Yeah, so I think top of mind is make sure that you engage your stakeholders so that they are part of the solution and not left out. in those decisions and then make sure that you have leadership engagement and leadership support will be my second.  And then lastly, be realistic and somewhat forgiving of yourself in terms of the effort and the progress you're gonna make. It is not gonna be a straight line. There's gonna be ups and downs and that's okay.  Be realistic about that, give yourself some grace and remember that if it was easy, everybody do it. And so that's why we do what we do is to make this easier for people, but recognizing that it still requires effort.  


28:57 - Priya Keshav  

Absolutely. No, I think there can't be a better way to kind of end this episode, right? Which is data minimization is hard. I mean, to tell you the truth, it's kind of... especially in this day and age where we go saying that, you need data for everything you do and AI is the most important, you know, part of every company strategy and AI needs data to, you know, thrive and survive. And so as you kind of think about data as your most important asset, it's hard to think about how to get rid of what you don't need because sometimes that requires very clear thoughts on what you need.  which is not often easy, right? So the other big thing is communicating to stakeholders and the importance of, you know, it's two sides to the coin.  You can easily get rid of what you don't need if you can understand what you need.

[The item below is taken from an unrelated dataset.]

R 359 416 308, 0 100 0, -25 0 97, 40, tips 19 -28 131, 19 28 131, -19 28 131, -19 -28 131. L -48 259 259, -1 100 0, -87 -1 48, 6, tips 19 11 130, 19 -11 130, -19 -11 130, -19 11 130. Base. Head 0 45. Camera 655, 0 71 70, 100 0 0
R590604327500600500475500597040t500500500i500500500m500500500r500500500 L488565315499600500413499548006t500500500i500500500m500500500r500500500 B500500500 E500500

And part of that is going to improve and inform some of your data strategies as well. So I think that's a great place to, and thank you so much for.  Joining us today, it was a great conversation. Thanks, Priya. I think it was good conversation. It was definitely bringing some of the more important topics because I think we, thanks for bringing it up and thanks for joining us and maybe we could do some other topics too. So nice to talk to you.   

 

30:28 - Matt McClellan

You know, even I'm trying to get back out there in the speaking circuit. like conferences and stuff. So if there's a opportunity to present together somewhere that you think I'd be useful with you, I'd be all for it. Sounds good.